Last Updated: 2019-08-01
It can be useful to leverage real time data in a machine learning model when making a prediction. However, doing so requires setting up a streaming data pipeline which is non-trivial.
Typically you will have the following:
These steps happen continuously and in real-time, and are illustrated by the blue arrows in the diagram above.
Once this streaming data pipeline is established, we need to modify our model serving to leverage it. This simply means adding a call to the persistent store (BigQuery) to fetch the latest real-time data when a prediction request comes in. This flow is illustrated by the red arrows in the diagram above.

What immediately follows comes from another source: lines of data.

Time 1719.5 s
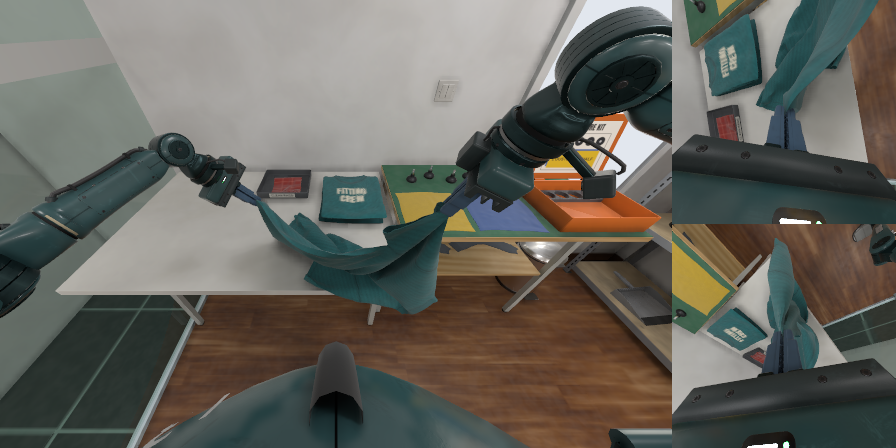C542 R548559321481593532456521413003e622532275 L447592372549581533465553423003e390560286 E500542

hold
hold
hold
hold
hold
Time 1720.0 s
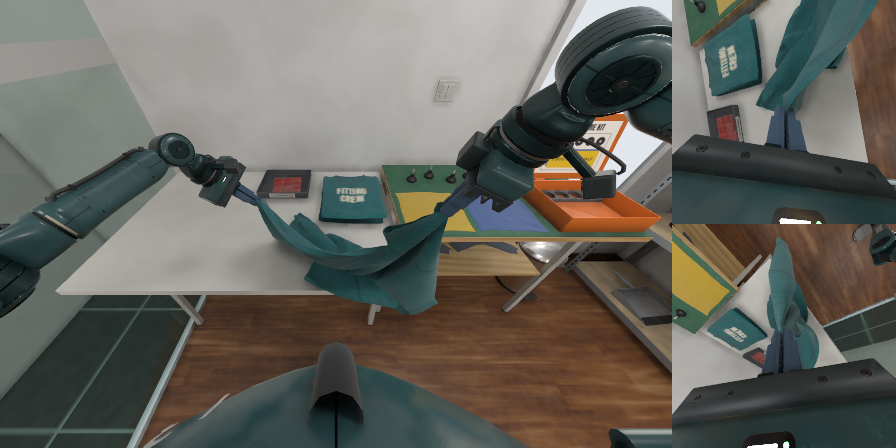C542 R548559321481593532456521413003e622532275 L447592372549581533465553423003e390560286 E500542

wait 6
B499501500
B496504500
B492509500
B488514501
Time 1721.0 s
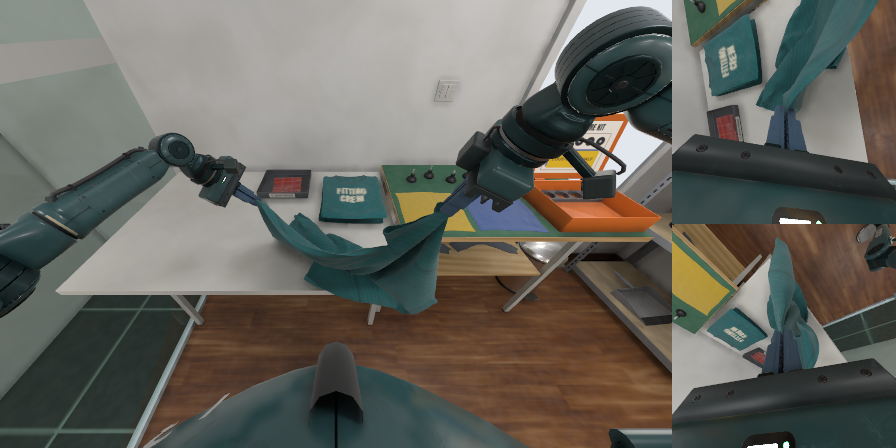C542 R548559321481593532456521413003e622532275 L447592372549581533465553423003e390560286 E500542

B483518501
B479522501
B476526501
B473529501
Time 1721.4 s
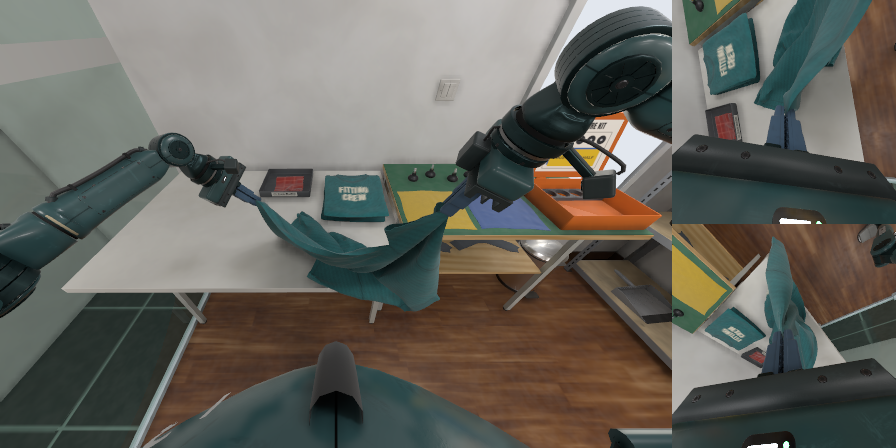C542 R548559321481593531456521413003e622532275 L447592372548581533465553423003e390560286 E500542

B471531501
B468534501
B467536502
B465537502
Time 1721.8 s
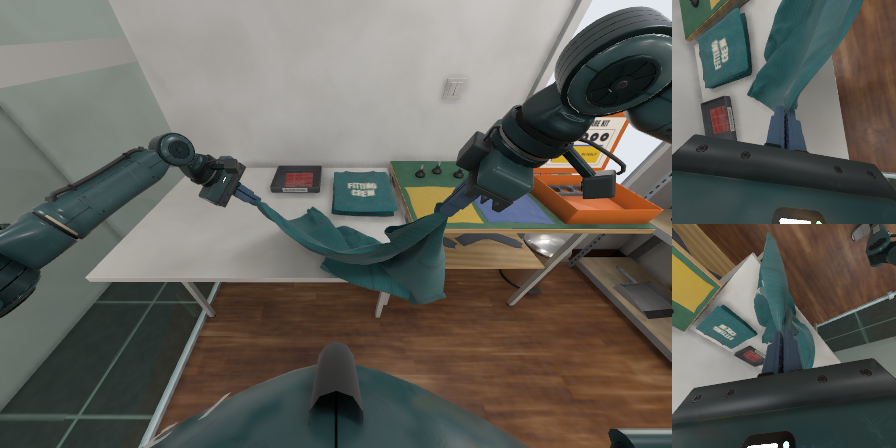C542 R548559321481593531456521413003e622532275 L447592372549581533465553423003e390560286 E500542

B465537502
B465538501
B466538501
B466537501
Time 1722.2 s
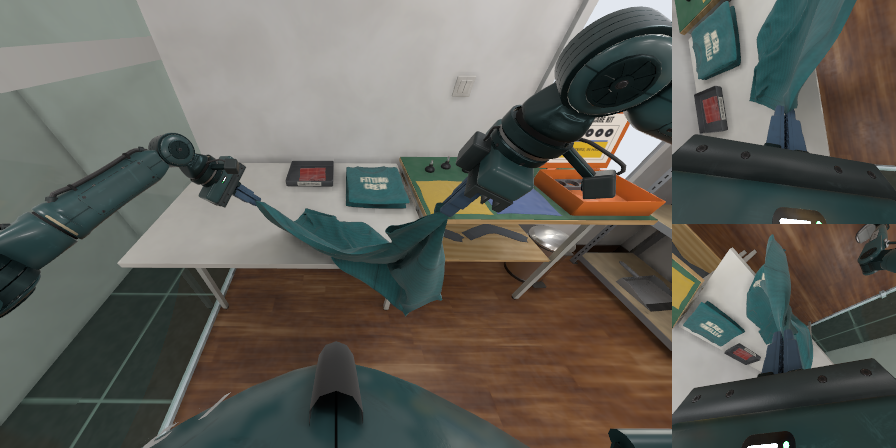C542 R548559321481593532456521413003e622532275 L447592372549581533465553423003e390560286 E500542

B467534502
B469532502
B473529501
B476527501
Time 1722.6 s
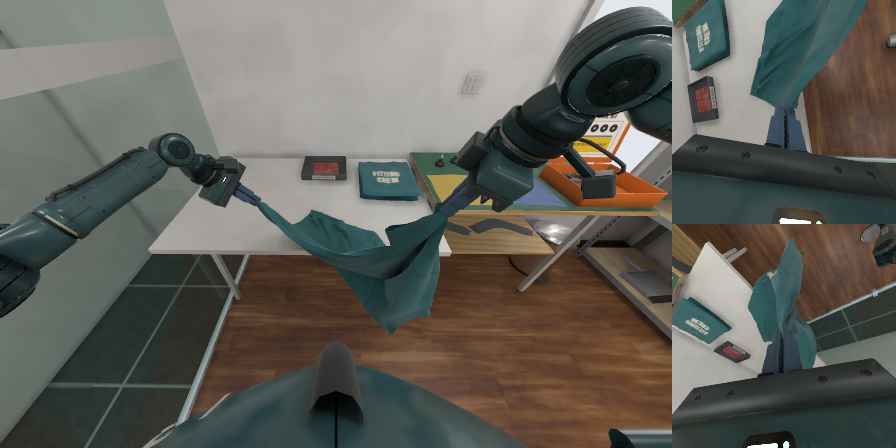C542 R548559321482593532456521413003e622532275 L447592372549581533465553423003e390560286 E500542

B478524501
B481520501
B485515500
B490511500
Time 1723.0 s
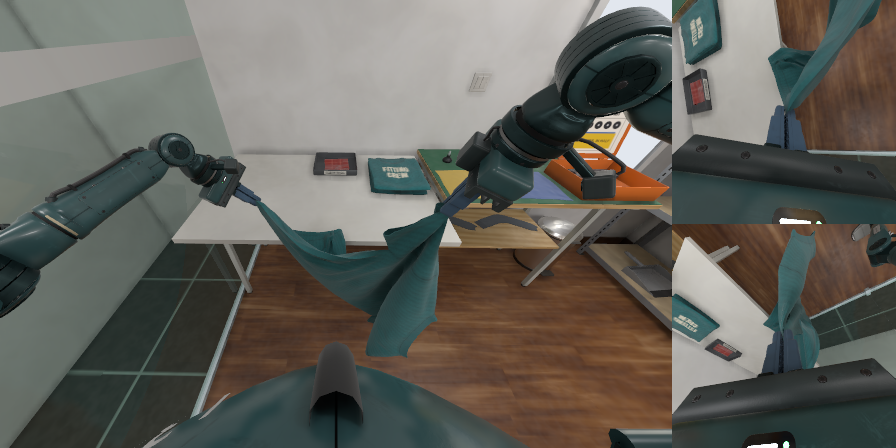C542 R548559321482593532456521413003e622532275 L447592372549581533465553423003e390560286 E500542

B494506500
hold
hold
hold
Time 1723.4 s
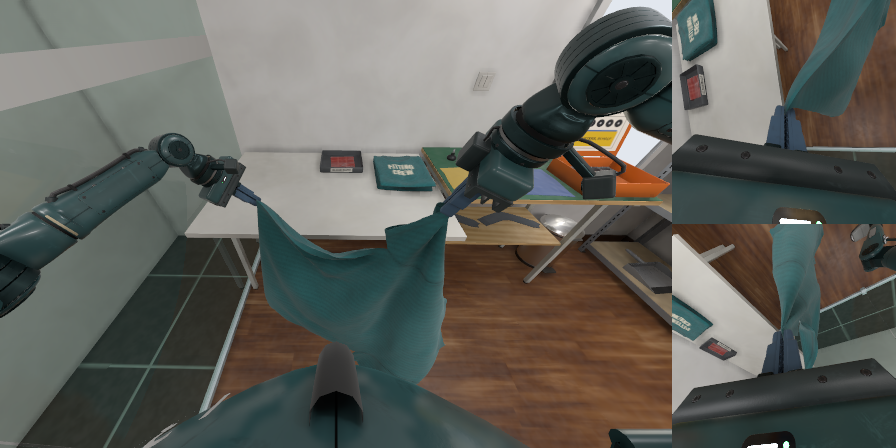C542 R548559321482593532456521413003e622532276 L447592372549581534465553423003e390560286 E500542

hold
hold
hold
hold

This codelab will implement the architecture above to leverage real-time traffic data as a feature in our tensorflow model to predict taxi fare. This will allow the model to predict higher fares during peak traffic times and vise versa.
To get started open a new terminal in your AI Platform JupyterLab instance:
Then git clone the repository (skip this step if you've already cloned this in a prior lab):
git clone https://github.com/GoogleCloudPlatform/training-data-analyst.git
First we'll train a model that includes ‘trips_last_5min' as a feature. This represents the number of taxi rides across the whole NYC taxi fleet taken in the last five minutes. This is our proxy for traffic.
In JuptyerLab navigate to the following directory:
Open up and run through
There are no TODOs in this notebook.
After running this notebook verify you have a trained model in the output directory:
In the notebook we took the traffic proxy feature as given, but if you're interested in how this feature was created see here.
Since we don't actually have real-time taxi data we will synthesize it using a simple python script. The script publishes events to Google Cloud Pub/Sub.
In the same folder, inspect the
iot_devices.py script. It is configured to send about 2000 trip messages every five minutes with some randomness in the frequency to mimic traffic fluctuations. These numbers comes from looking at the historical average of taxi ride frequency in BigQuery.
In production this script would be replaced with actual taxis with IoT devices sending trip data to Cloud Pub/Sub.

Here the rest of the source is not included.